Thursday, July 10, 2008

The CT Showed Marked Brain Enema

Yet more more dictation errors, courtesy of a transcriptionist friend:

The patient sustained a displaced skull fracture and a subarachnoid hemorrhoid.

The patient broke his wrist when he fell rollerblading on an outstretched right wrist.

He looked like a kidney stone when he arrived.

She injured her ankle.

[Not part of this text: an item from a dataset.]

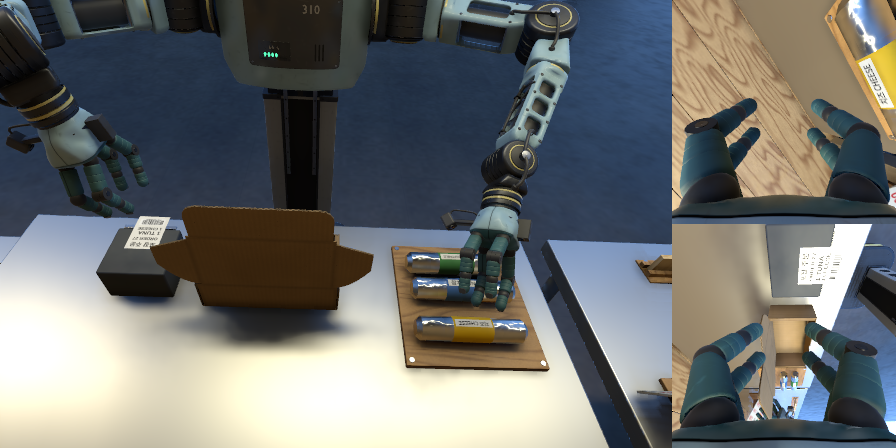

She has been keeping it home since that time.

She fell and hit the back of her chest.

The patient looks older than her stated age. (97 y/o)

The patient has a relatively constipated gynecologic history.

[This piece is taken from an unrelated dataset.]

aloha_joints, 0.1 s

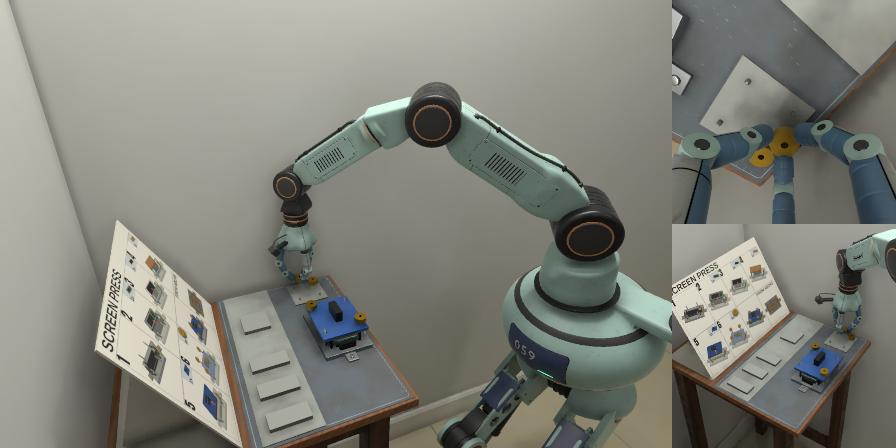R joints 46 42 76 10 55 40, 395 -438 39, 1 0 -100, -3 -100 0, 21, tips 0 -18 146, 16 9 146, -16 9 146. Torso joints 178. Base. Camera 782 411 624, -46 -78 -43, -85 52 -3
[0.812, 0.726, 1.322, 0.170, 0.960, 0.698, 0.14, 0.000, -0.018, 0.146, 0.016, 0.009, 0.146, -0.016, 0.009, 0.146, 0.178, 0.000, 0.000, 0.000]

The CT showed marked brain enema. (edema)

Monday, July 7, 2008

The Patient Underwent a Baloney Amputation

Here are a few tasty medical malaprops, courtesy of a transcriptionist friend.
Paramedics were called and he appeared to be pulseless and nonverbal.

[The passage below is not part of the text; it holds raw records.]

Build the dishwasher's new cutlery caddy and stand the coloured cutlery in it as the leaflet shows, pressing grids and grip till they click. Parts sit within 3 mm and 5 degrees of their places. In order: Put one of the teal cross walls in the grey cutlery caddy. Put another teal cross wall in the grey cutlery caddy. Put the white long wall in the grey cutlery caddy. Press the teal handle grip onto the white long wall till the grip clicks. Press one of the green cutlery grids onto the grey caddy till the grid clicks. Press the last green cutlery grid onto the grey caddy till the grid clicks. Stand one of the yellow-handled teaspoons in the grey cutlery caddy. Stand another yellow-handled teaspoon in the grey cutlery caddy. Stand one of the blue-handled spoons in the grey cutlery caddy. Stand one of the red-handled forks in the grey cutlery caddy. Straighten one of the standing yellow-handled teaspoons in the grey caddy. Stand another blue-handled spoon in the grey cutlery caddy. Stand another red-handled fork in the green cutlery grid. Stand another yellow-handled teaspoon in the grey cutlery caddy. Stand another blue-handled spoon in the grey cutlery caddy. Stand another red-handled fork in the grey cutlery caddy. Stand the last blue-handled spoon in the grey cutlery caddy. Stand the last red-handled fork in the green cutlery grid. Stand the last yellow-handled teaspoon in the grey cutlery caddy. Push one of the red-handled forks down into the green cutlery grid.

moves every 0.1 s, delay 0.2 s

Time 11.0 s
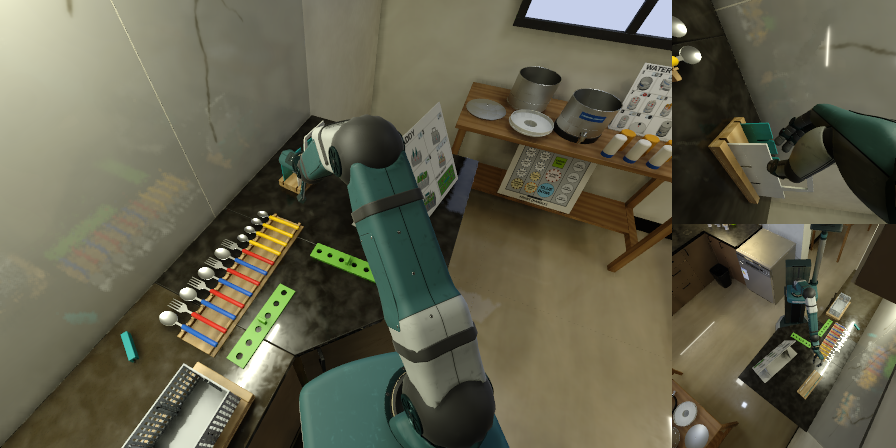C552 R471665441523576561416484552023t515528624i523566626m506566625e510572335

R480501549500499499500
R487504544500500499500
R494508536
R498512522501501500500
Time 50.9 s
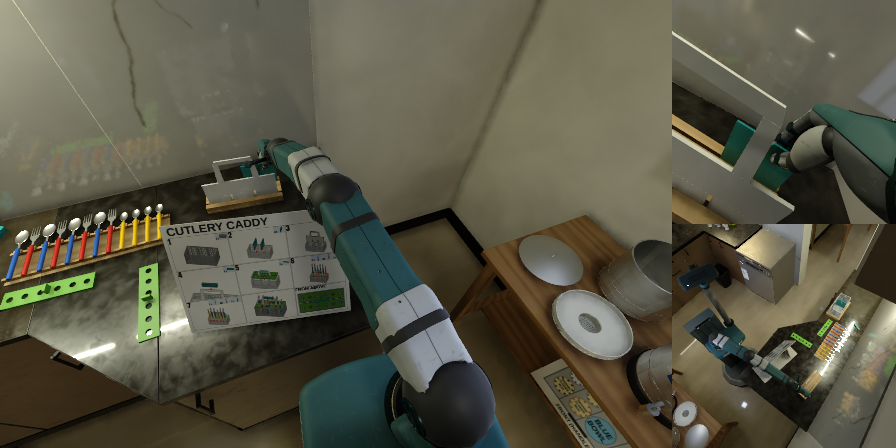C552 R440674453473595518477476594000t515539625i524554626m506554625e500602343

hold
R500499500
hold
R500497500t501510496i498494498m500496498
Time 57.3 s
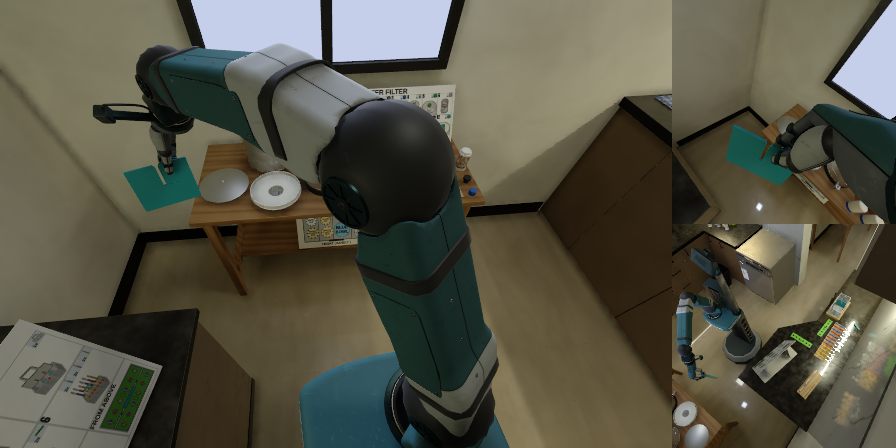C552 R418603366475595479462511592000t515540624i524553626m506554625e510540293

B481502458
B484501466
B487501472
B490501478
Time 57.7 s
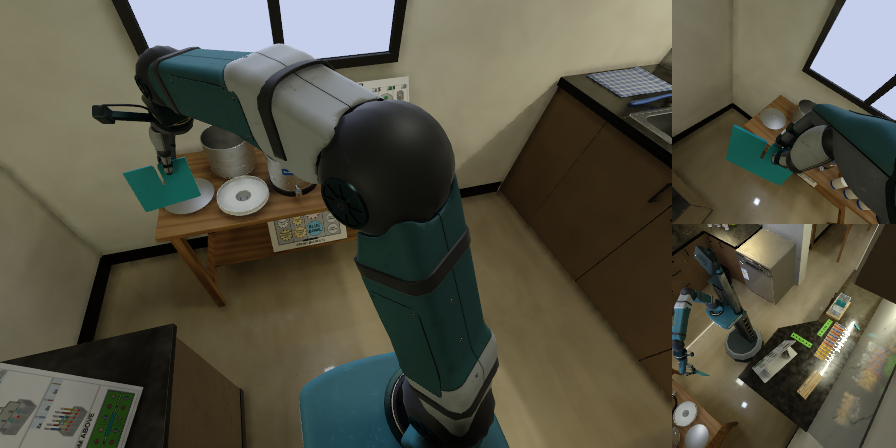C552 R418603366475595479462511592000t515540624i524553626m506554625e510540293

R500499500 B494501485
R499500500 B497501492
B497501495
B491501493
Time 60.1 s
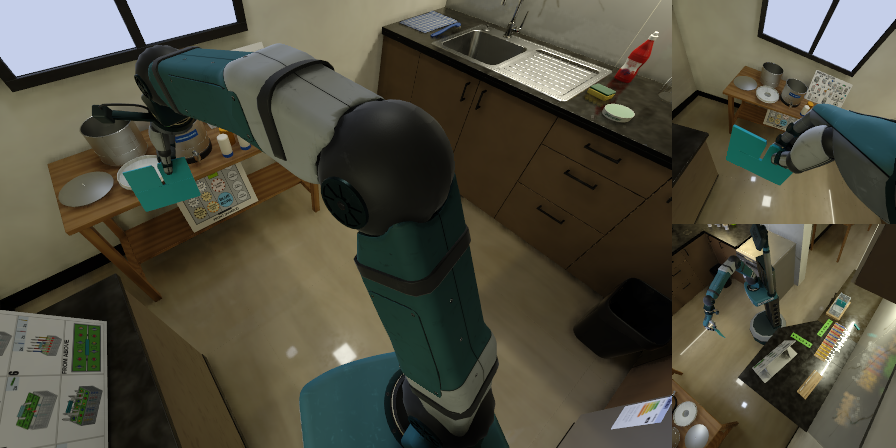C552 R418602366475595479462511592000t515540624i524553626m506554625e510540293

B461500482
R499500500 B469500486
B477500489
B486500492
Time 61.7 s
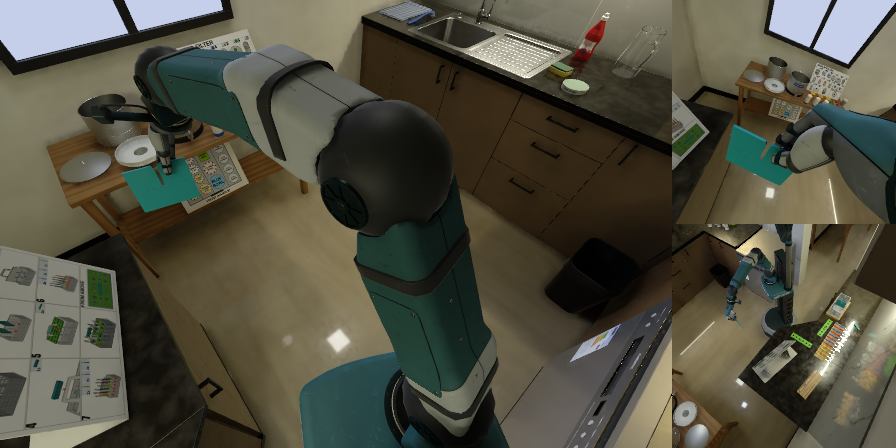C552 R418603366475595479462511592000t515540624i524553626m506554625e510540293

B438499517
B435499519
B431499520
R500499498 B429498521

Patient has minimal facial grimace in the upper and lower extremities.

He plans to go swimming in the Caribbean, looking for a sunken Spanish gold bullion carrying Spanish galleon.

After testing for adequate anesthesia and waiting a few more months for that to take effect, the procedure was begun.

Mild dementia related to his prostatism (parkinsonism).

We got descent of the maternal buttocks, but we did not get descent of the fetal head.

The patient is undergoing hysterectomy by Dr. ______ who has had ongoing incontinence for several years.

The patient states he is tired of breathing.

The patient underwent a baloney amputation. (below knee)

Friday, July 4, 2008

Fluoro Off, Fiddle On!

Happy 4th of July!

I'm off with my fiddle for a week of vacation with my family in a place where the Internet doesn't shine.

We'll be spending the week at a music and dance festival in the foothills of California. About the only thing digital going on there will be fingers playing fiddles, guitars and other musical instruments.

In my absence, I've scheduled a few posts to pop up automatically in this space.

Type at you soon...

Thursday, July 3, 2008

Some Days in Radiology Are Like This...

I look at things for a living, presumably because I am good at spotting tiny abnormalities in a sea of noise. Some days, however, The Force is clearly not with one...



(via Bad Astronomy)

Tuesday, July 1, 2008

Did the Earth Move for You?

How far does the earth travel during sex? Or, if your tastes run in that direction, during a barium enema? You'll be happy to know that:
The Quirkology team joined forces with Professor John C. Brown, Astronomer Royal for Scotland, to provide an answer to the age-old question "did the earth move for you?"
Taking into consideration rotational and orbital motion of the earth, solar and galactic motion, and the duration of your own personal earth-moving act, the following website will give you a pretty good estimate of how far you traveled:


Note: This online calculator neglects any local motion occurring in your own personal bed or fluoroscopy suite. Feel free to add this correction factor to your final result.

(via Quirkology)

Sesquicentennial of Natural Selection

This timely reminder from PZ Myers of the Pharyngula blog:
It was on 1 July 1858, 150 years ago today, that the idea of natural selection was first presented to the public in a joint reading of Darwin's and Wallace's papers at the Linnean Society of London (an event which they did not recognize as important at the time), which makes today analogous to the Fourth of July for the biology revolution. Celebrate! 

Grand Rounds - Vol 4, No. 41

Happy Tuesday! The latest edition of Grand Rounds is arranged in a 4th-of-July-centric theme, listing the latest in swell medical blogging. This patient-care picnic is hosted by DrRich of The Covert Rationing Blog.

Coming Soon to a Child's Stomach Near You... is my contribution to the table. Bon appétit!